Israel wounds a $9 billion market
Many analysts have commented how Israel’s successful high tech economy is a fact driven by necessity. Never was this more true than in the fields of medical devices and applications.
Specifically, look at the example of wound healing, a subject that reaches out to the civilian and heavy military markets alike in Israel. Estimates calculate the value of the global market at around US$9 billion.
And here’s the catch. Many of the global players with something significant to offer are Israeli:
Israel will have the world’s largest company for burn and chronic wound treatments, if all goes according to plan in a complex merger deal between Clal Biotechnology Industries Ltd. (TASE: CBI) portfolio companies MediWound Ltd. and Polyheal Ltd., which will come under the control of Teva Pharmaceutical Industries Ltd. (Nasdaq: TEVA; TASE: TEVA). Under the proposed deal, MediWound will acquire full control of Polyheal, and Teva will gradually increase its stake in MediWound to 51%.

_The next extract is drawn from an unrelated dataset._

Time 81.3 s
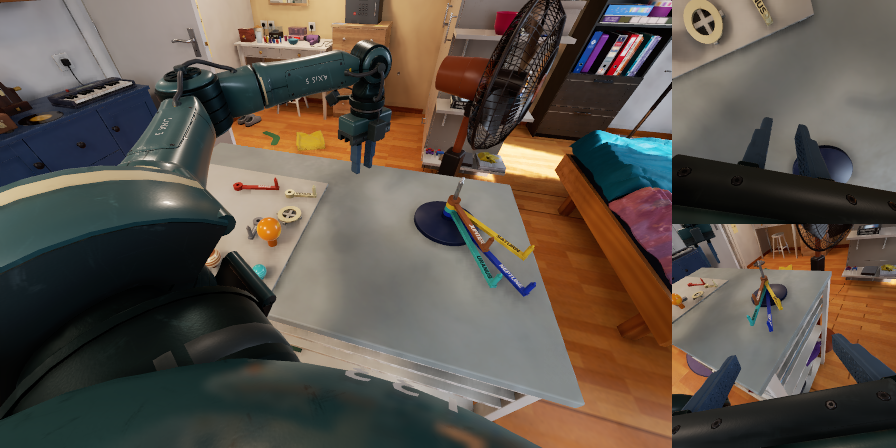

There are several other, but lesser known, Israeli companies, which operate in the field. One is called Cupron. It offers a copper-based platform technology, which is known to support skin regeneration. Could it make stitches in the skin an irrelevant subject?
These discoveries, shoved into the media limelight, come at a time, when there are growing shouts for economies to boycott Israeli products. The hypocrisy of such a world campaign is drawn out by these very products.
Can you imagine an organiser for these unilateral moves, which are often basted on hate turning round, saying: “I refuse Israeli treatment on my skin”? What nonsense!